A Comissão de Constituição e Justiça e de Cidadania (CCJ) da Câmara dos Deputados, em Brasília, aprovou recentemente a admissibilidade de duas Propostas de Emenda à Constituição (PECs). Elas buscam reduzir a jornada de trabalho no país e eliminar a escala 6x1, um tema de grande interesse para trabalhadores em Rio das Ostras e região.
Essa decisão representa um passo significativo para a melhoria da qualidade de vida e saúde mental dos empregados. As propostas agora seguirão para análise de uma comissão especial antes de serem votadas em plenário.
Propostas em debate
Uma das propostas, a PEC 221/19, de autoria do deputado Reginaldo Lopes (PT-MG), sugere uma redução gradual da jornada semanal. A ideia é diminuir das atuais 44 para 36 horas ao longo de um período de dez anos.
A ela foi apensada a PEC 8/25, apresentada pela deputada Erika Hilton (Psol-SP). Esta proposta prevê uma jornada de trabalho de quatro dias por semana, mantendo o limite de 36 horas no período.
Ambas as iniciativas ganharam força impulsionadas pelo movimento “Vida Além do Trabalho”. Este grupo defende o fim da escala 6x1 como forma de promover a saúde mental e a qualidade de vida dos trabalhadores brasileiros.
A admissibilidade das propostas foi aprovada por unanimidade em votação simbólica. É importante notar que a CCJ avalia apenas a conformidade dos textos com a Constituição Federal. O mérito e o conteúdo das PECs serão debatidos e decididos pela comissão especial.

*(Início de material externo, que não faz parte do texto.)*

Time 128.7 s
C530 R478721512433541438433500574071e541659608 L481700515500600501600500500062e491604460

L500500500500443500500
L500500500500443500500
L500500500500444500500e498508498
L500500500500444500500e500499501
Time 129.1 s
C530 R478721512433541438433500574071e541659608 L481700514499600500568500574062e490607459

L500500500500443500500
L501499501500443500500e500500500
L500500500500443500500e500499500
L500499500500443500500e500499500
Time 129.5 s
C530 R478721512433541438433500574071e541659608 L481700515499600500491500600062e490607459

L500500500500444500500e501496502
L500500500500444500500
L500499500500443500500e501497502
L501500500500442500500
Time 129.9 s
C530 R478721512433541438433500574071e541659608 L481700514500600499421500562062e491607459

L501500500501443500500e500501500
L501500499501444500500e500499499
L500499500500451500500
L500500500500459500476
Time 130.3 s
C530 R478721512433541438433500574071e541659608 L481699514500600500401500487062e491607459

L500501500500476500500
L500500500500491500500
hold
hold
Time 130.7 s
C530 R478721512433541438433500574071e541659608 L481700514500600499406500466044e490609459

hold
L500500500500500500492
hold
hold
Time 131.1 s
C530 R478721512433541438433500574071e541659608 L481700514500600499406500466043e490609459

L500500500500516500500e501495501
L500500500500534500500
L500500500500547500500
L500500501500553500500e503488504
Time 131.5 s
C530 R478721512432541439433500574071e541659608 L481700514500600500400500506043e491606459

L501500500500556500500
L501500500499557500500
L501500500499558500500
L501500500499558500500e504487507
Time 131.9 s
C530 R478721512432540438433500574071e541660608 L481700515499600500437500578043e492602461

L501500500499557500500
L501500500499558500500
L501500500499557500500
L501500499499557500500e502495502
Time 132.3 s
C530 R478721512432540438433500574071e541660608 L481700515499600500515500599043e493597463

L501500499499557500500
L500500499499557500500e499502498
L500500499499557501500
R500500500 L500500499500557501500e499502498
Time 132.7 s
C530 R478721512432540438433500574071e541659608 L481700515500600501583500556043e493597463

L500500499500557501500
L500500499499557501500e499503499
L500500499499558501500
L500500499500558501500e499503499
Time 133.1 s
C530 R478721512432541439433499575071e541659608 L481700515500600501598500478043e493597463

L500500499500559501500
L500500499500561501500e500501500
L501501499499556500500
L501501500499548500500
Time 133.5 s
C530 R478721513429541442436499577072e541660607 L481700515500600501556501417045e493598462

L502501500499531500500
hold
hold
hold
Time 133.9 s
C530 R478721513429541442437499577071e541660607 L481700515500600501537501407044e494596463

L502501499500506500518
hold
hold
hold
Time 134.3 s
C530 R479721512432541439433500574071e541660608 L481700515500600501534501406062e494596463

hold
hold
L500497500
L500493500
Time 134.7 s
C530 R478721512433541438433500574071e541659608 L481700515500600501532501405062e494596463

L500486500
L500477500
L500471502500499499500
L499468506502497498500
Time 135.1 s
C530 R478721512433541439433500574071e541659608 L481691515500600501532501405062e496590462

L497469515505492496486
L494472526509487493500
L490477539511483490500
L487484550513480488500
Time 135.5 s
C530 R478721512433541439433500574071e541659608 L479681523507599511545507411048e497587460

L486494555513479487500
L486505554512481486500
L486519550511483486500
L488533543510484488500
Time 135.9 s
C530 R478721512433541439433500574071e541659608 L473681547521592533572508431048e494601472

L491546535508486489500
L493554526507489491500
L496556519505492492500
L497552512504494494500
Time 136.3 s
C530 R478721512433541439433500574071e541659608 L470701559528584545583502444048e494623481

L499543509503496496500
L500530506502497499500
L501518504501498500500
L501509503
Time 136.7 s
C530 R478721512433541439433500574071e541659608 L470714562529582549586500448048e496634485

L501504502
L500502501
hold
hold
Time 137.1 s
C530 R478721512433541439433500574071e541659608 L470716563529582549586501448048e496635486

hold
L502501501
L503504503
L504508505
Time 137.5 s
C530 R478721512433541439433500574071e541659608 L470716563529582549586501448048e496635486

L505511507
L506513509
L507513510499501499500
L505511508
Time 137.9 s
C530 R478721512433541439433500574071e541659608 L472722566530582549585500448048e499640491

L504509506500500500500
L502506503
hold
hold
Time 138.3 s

Atualmente, a Constituição Federal estabelece que a jornada normal de trabalho não deve exceder oito horas diárias e 44 horas semanais.
Cenário político
Diante da possibilidade de uma tramitação mais longa para as PECs, e da tentativa da oposição de barrar as propostas, o presidente Luiz Inácio Lula da Silva enviou ao Congresso, na semana passada, um projeto de lei (PL) com urgência constitucional.
O objetivo do PL é também acabar com a escala 6x1 e reduzir a jornada para 40 horas semanais. Um projeto com urgência constitucional exige votação em até 45 dias, sob pena de trancar a pauta do plenário da Câmara.
O presidente da Câmara dos Deputados, Hugo Motta (Republicanos-PB), afirmou que o envio do PL com urgência é uma prerrogativa do governo federal. Contudo, a Câmara continuará com a tramitação das PECs.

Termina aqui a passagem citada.